Одежду свою Шведов сменил, ходил теперь только в «штрюцком», ничего военного, даже усы начал подстригать по-пижонски, квадратиком. Это был другой человек, не Шведов.
На Николаевском вокзале он решил отыскать нужного человечка — лучше всего железнодорожного служащего, — и выведать у него всё о Красине. В том, что это ему удастся сделать, Шведов не сомневался, знал, что за деньги он сумеет купить себе и не такие сведения.
У вокзала он увидел малорослого жиглявого паренька в большой клетчатой кепке. Судя по всему, кастрата — человек этот неестественно тонким женским голоском вслух читал заметку (это была та самая заметка, о Красине) в газете, помещённой в застеклённый стенд, стоявший на двух деревянных ногах. Такие газетные стенды были разбросаны по всему Петрограду, советская власть решила с помощью печати воздействовать на умы граждан. Шведов подошёл к кастрату.
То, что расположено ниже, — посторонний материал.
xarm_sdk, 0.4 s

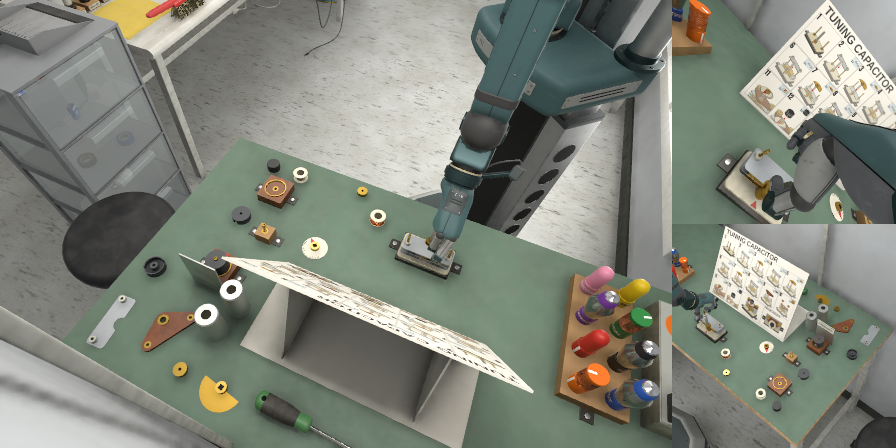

— «На золото, которое Красин передаст нашим зарубежным друзьям, Советская Россия получит необходимое промышленное оборудование и технику», — ликующим бабьим голоском прочитал кастрат и, оглянувшись на Шведова, произнёс: — А ведь это здорово, товарищ!
— Здорово, — не замедлил подтвердить Шведов.
— Вот тогда мы и заживём! — восхищённо пропел кастрат и вновь оглянулся на Шведова: — А он толковый мужик, этот товарищ Красин?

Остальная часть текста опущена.